Text Classification

Summary

Collected 200,000 English and Japanese sentences
Performed principal component analysis based on letter frequency
Trained a logistic regression model
Obtained a classification accuracy of 99.9%

Background

As someone who has been learning Japanese for several years, I have developed an interest in linguistics and the differences between the two langugages. Japanese uses a character system that has three different scripts. These are hiragana, katakana, and kanji. English of course doesnt use any of these scipts but uses latin characters instead. If one were to classify English and Japanese sentences, it would be rather easy solely based on the characters, but it would also be less interesting. To better exemplify the differences in the languages, I wanted to convert both to the same character system. Luckily there is a standard format of converting Japanese to roman characters (romaji) called hepburn. This allows a rather direct mapping of Japanese sounds. This is because, both hiragana and katakana are phonetic, allowing direct conversion, and kanji can be converted to hiragana. Of course the other option would be to convert English words into hiragana or katakana, but due to the larger varity of phonemes in English, there would be a significant amount of loss.
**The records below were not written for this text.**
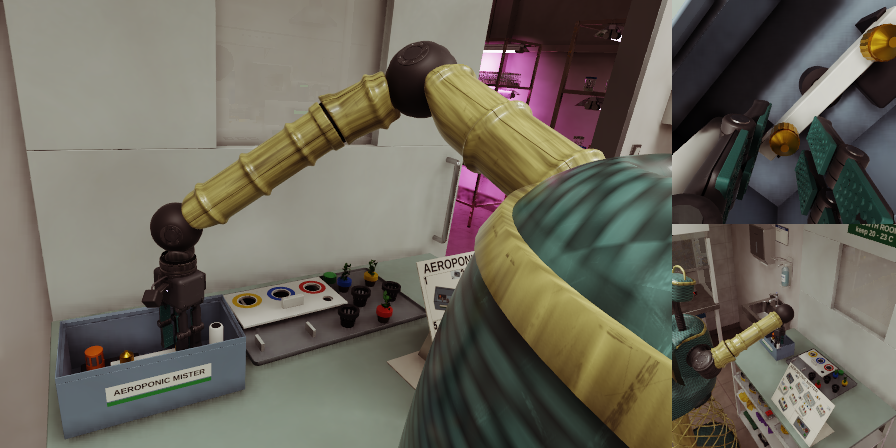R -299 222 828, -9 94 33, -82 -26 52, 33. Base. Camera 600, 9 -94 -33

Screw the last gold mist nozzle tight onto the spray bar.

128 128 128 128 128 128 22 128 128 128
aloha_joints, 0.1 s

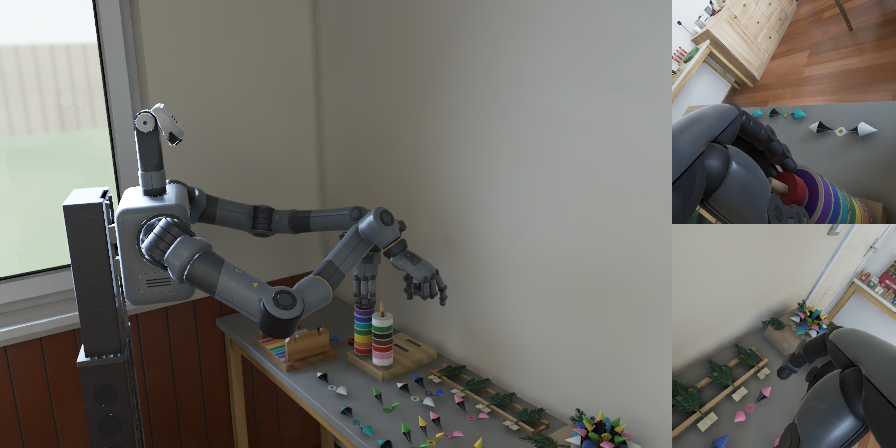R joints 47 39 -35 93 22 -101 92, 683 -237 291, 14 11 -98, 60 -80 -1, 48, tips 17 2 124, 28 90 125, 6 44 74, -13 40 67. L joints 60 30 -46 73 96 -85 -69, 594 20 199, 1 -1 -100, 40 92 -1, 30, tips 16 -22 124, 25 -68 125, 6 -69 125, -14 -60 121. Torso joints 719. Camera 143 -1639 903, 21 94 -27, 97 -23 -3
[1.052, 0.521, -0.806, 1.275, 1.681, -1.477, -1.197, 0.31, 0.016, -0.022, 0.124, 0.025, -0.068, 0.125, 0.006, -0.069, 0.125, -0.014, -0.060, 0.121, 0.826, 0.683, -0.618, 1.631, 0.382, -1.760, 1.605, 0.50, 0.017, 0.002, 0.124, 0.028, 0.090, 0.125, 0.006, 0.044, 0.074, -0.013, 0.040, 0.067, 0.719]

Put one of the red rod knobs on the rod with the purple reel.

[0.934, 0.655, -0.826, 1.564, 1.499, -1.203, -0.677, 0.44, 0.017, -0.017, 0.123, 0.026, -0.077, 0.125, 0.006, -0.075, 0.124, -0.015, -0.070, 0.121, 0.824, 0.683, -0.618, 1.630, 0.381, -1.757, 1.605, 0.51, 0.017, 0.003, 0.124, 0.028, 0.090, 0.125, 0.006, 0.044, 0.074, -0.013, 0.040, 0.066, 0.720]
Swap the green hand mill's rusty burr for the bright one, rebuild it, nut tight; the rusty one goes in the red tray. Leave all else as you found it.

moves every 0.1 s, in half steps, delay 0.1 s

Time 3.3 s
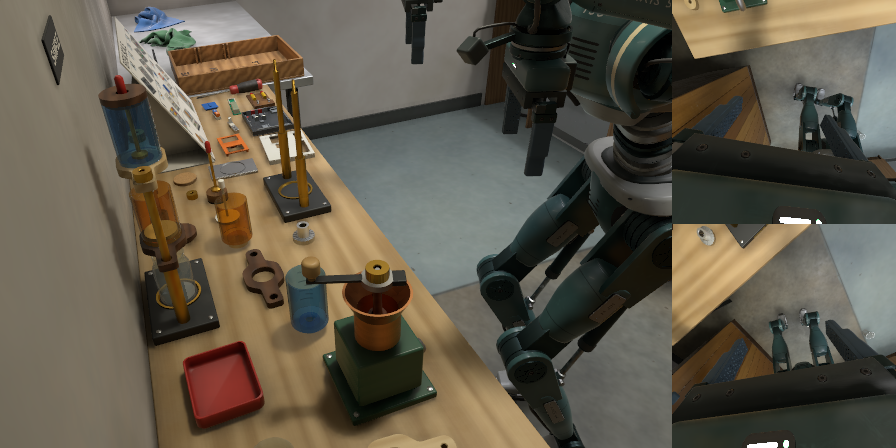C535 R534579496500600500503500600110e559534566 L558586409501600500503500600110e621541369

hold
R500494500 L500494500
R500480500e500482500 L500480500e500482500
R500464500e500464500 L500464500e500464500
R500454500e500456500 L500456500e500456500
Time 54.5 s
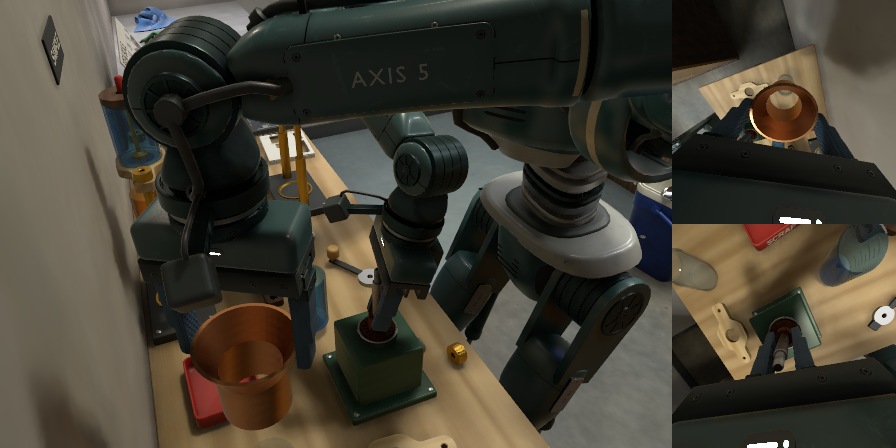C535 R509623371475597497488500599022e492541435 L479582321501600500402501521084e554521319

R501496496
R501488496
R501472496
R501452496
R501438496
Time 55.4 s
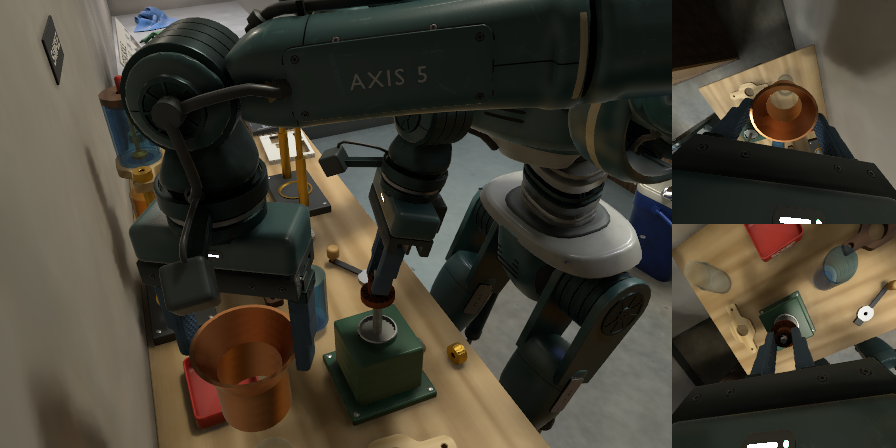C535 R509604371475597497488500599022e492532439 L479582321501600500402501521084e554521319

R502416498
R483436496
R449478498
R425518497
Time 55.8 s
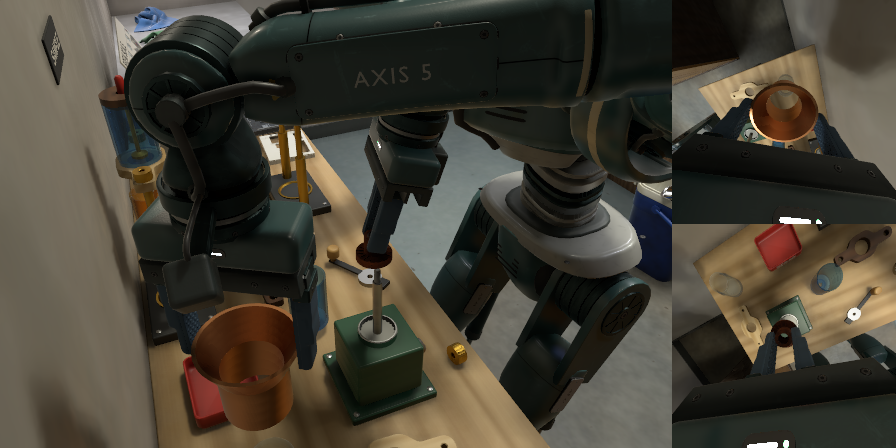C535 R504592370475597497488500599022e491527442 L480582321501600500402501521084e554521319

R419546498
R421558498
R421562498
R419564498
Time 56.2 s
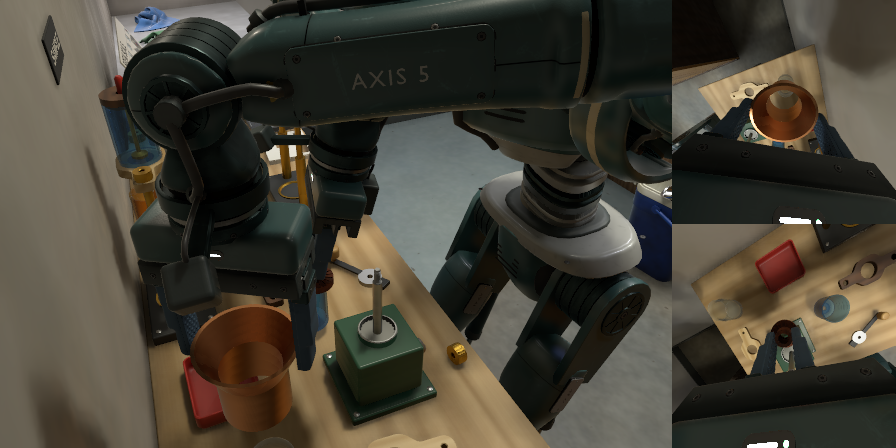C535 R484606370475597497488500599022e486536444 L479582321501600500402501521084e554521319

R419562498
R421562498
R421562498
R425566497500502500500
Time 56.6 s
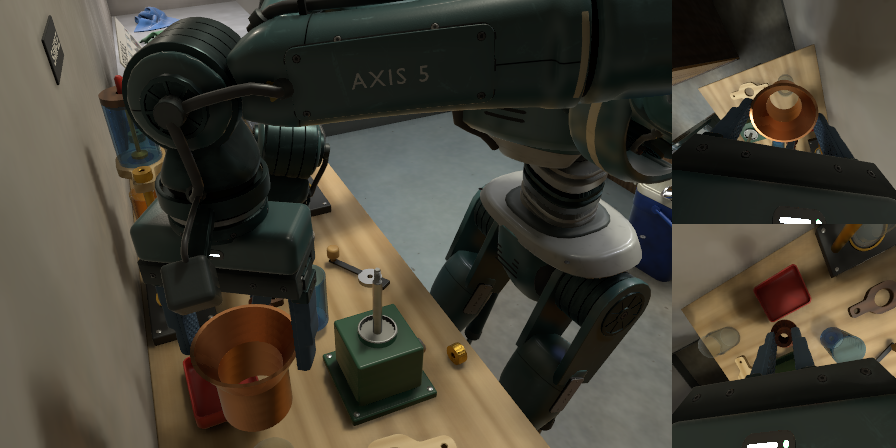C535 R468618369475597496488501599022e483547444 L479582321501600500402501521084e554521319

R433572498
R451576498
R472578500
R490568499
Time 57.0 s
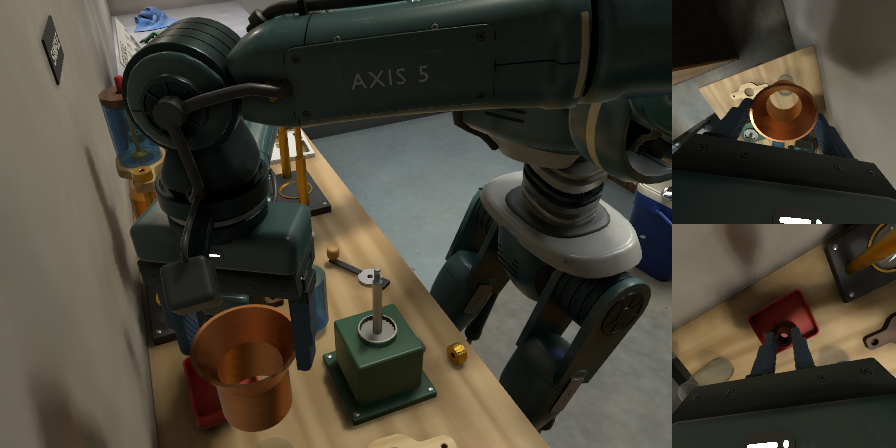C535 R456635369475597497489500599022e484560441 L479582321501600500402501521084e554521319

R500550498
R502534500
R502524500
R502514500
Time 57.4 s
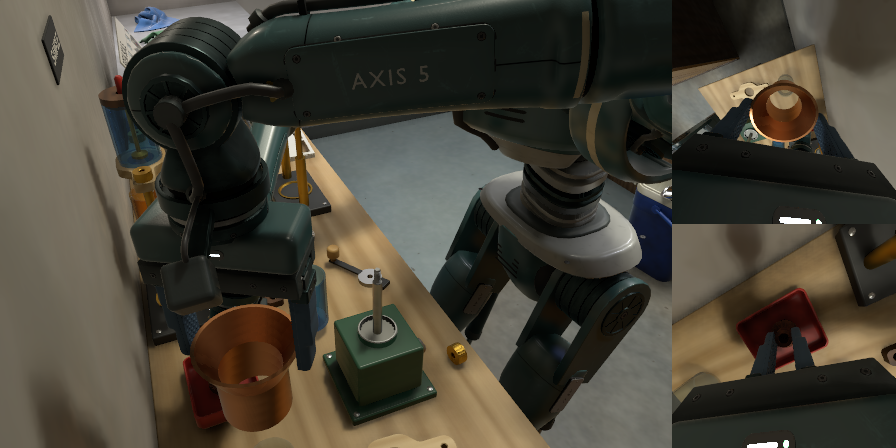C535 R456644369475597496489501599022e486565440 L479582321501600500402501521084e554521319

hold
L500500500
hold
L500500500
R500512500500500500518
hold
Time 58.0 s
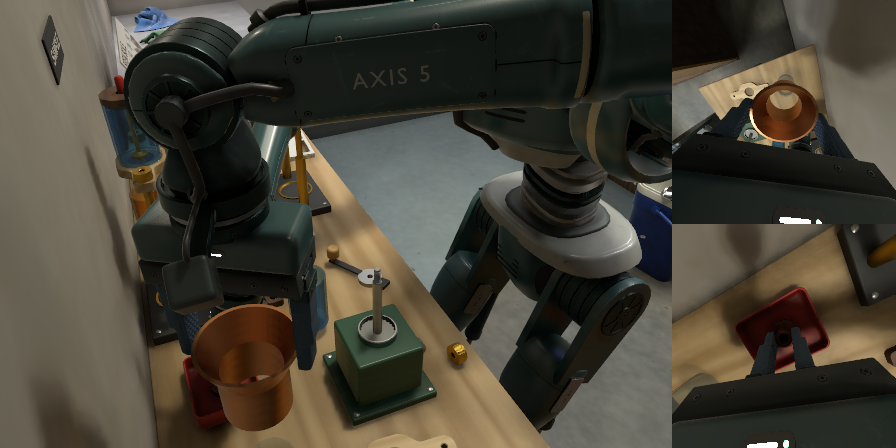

Therefore this project compares and classifies English and Japanese sentences where the Japanese sentences are written in romaji.

Data

Collection

To classify each language we need a large selection of Japanese and English sentences. One good source of example sentences well known among language learners is the website tatoeba. From tatoeba I have downloaded the entire selection of Japanese and English, which consist of 200,000+ and 1,500,000+ sentences respectively. The Japanese sentences are shown in the traditional script, so to convert to hepburn I used a python package called cutlet. One key difference between Japanese and English is the lack of spaces in Japanese. In English we can easily separate words by spaces, but in Japanese we need an additional tokenizer to separate the words. Cutlet uses MeCab and Unidict for tokenization of Japanese words.

Data Cleaning

Once both languages are in roman characters we need to further clean the data to be easier to process. These steps include:

Changing all characters to lowercase
Removing all punctuation from the sentences
Reduce dataset to 100,000 sentences for each

Input Features

The classification is done solely by the frequency of letters in each sentence. The letter density was calculated for each letter, this is \(\frac{\text{Number of specific letter}}{\text{Number of total letters}}\). This results in 26 input features.

Preprocessing

The data first separated into a training set and a test set, with a 99:1 ratio. This leaves 2,000 sentences for testing after the model is built. The data is processed using principal component analysis. This is a feature extraction technique that allows the data to be transformed into its principal components. PCA works by calculating the covariance matrix for all of the input features, and calculating its eigenvectors. The eigenvectors are the principal components, of the directions with the largest variance in feature space. These directions are not specific features, but are a linear combination of all the features. The dataset is then transformed into this new basis system. For this project, I selected the first 2 principal components which are easily visable in 2 dimensions.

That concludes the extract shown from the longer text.